Hmm. So you’re not finding that XPress 7 makes you “extrememly fast in production” and helps to “get you home on time while getting out of your way and allowing to truly design and be exceptionally creative”?
Well, I’m sure they’ll get it right for Quark 8.
In the year 2012.
It “gets out of my way”, all right. It gets out of my way so hard my QuarkRescueFolder has 23 items in it after an hour’s work. (Astroturfing, indeed. That poster got one thing right – it does “act like Brad Pitt in Troy”: poorly.)
A Houston Chronicle article on stolen office lunches got written up on Slashdot, of all places, because IT people were mentioned as among the least likely to steal people’s stuff. Most likely? Accounting.

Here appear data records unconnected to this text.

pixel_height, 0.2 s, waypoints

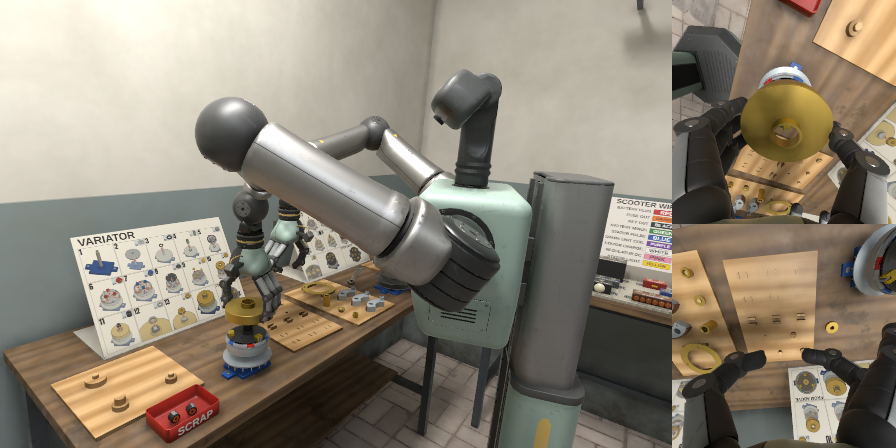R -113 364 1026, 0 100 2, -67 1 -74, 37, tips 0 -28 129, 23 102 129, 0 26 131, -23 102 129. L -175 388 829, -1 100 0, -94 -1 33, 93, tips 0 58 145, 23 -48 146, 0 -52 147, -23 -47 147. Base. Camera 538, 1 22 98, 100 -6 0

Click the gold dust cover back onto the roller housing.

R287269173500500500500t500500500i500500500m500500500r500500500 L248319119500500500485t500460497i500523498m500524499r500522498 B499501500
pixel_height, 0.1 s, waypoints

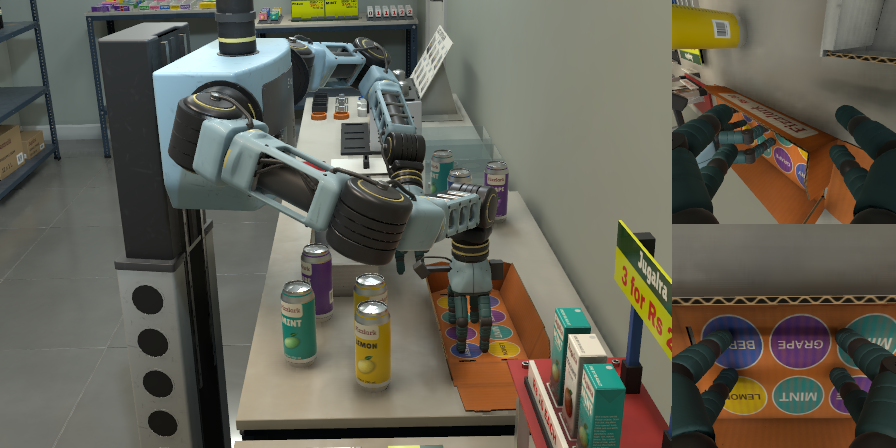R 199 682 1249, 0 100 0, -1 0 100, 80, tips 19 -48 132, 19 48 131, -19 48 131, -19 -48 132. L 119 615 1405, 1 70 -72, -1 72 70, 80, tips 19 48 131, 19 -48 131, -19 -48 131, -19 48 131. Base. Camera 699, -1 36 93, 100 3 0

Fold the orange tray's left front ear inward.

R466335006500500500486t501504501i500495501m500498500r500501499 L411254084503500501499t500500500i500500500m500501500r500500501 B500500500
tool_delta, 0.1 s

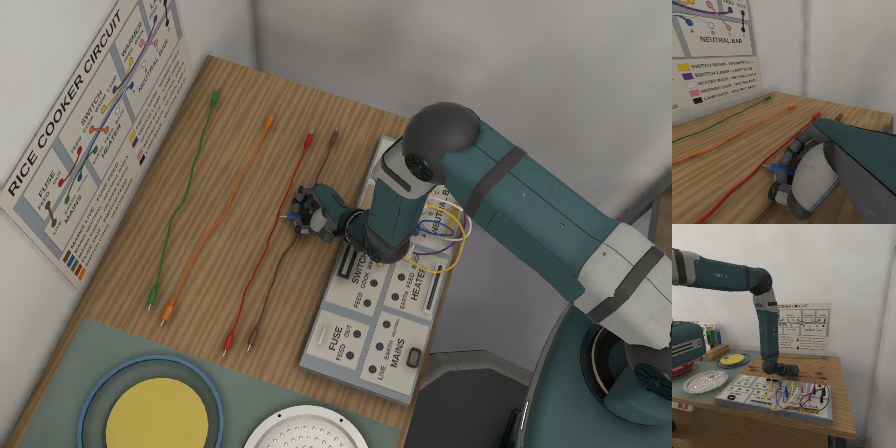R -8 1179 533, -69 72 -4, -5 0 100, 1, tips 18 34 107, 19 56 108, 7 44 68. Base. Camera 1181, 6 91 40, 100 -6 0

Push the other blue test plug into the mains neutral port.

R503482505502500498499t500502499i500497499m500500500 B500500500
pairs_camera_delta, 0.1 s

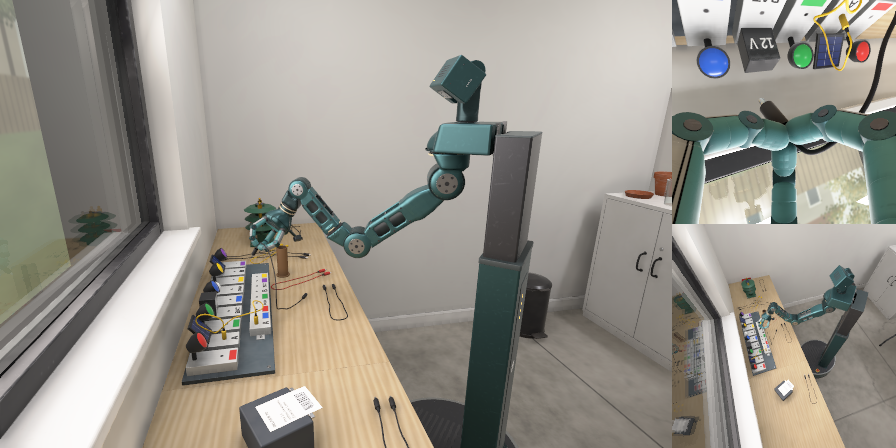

As someone who finds her workplace a uniquely difficult one in which to get to know people, I found this interesting:
God help the eight out of ten people who want to feel like part of a team at my company. They’d have to get walkie-talkies, or something. It’s really not a bondy place, at least on my side of the building. Maybe in the more populous north wing, there’s an active team spirit, but for my part, I’m glad I already have a chummy professional society, albeit one with a pitifully undermaintained blog.
The revenge stories are nice. I’m thinking I might sacrifice some really bad chocolate to the Fridge Troll.